Raspberry5: SSD instead of microSD “It’s time to ditch microSD”

  • Hi

    In Internet and Youtube I saw “It’s time to ditch microSD”

    I'm still new to Raspberry and co.


    A MicroSD card is much easier to use. Have you installed an SSD in your Raspberry 5? My main use case is streaming from Jellyfin server (network traffic). Can anyone say whether the performance is significantly better with SSD instead of SDcard?

    best regards

    <3

  • It's faster, but the impact is I/O not compute or GPU performance so boot is marginally faster and scrolling around the GUI where art is being read/rendered is marginally faster. It's "marginal gains" and FOMO territory .. it's not so much faster that you're really missing out.

  • Hi

    In Internet and Youtube I saw “It’s time to ditch microSD”

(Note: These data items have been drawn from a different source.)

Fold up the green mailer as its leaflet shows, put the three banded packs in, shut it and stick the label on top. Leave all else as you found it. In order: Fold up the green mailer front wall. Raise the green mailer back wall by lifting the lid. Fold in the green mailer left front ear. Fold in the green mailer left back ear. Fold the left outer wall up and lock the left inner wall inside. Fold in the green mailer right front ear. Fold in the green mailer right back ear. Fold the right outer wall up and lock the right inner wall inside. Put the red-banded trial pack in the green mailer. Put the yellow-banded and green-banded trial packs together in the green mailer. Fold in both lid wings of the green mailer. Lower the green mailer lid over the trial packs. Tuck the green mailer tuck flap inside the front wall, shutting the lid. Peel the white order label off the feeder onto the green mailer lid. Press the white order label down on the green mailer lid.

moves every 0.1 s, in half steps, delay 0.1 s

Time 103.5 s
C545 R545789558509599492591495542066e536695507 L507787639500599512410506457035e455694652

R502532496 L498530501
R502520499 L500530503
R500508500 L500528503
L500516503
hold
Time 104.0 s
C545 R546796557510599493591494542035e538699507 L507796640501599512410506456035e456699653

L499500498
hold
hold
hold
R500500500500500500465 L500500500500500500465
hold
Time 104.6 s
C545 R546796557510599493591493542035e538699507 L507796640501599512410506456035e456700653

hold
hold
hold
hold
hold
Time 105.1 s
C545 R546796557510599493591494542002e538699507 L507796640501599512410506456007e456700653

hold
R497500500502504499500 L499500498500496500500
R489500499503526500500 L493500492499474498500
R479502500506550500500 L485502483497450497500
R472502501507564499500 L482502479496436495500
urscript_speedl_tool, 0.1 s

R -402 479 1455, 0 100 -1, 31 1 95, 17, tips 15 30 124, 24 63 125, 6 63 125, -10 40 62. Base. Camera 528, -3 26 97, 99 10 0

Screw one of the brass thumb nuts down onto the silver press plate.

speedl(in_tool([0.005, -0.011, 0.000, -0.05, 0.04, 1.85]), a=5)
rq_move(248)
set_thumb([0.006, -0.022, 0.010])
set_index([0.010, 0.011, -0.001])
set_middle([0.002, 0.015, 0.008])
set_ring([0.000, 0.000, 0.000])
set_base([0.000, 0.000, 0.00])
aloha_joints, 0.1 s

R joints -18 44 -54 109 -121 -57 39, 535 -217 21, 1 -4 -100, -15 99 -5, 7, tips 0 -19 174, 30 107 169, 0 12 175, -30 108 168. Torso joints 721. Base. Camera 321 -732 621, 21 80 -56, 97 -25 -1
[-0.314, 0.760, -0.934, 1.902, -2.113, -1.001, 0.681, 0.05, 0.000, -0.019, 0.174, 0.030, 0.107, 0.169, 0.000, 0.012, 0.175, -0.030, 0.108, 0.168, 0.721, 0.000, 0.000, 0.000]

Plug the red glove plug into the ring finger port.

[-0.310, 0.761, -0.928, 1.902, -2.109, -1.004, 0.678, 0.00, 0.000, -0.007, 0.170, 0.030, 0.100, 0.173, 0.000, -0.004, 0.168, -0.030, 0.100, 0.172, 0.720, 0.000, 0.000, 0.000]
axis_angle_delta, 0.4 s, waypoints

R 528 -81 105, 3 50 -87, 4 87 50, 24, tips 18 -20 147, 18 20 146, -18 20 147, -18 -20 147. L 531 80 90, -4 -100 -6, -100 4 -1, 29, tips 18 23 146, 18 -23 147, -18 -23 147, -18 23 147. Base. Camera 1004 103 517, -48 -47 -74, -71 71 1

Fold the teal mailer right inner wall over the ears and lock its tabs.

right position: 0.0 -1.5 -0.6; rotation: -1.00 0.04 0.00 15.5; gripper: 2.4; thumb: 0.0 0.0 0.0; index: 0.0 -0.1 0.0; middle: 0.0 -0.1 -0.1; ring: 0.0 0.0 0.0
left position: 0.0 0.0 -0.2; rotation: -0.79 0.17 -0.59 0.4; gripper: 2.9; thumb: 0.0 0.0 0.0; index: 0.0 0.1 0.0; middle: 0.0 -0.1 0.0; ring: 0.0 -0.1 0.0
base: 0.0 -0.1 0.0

    I'm still new to Raspberry and co.


    A MicroSD card is much easier to use. Have you installed an SSD in your Raspberry 5? My main use case is streaming from Jellyfin server (network traffic). Can anyone say whether the performance is significantly better with SSD instead of SDcard?

    best regards

    <3

    I view the SSD vs SD card discussion more of a question of reliability vs. performance with Kodi / LibreElec but SD card reliability has improved significantly over the past 5 years. As mentioned above the main advantage of SSD for performance is disk I/O. I run Mezzmo, which is similar to your Jellyfin server, and have an endpoint performance Wiki page where I compare certain performance characteristics.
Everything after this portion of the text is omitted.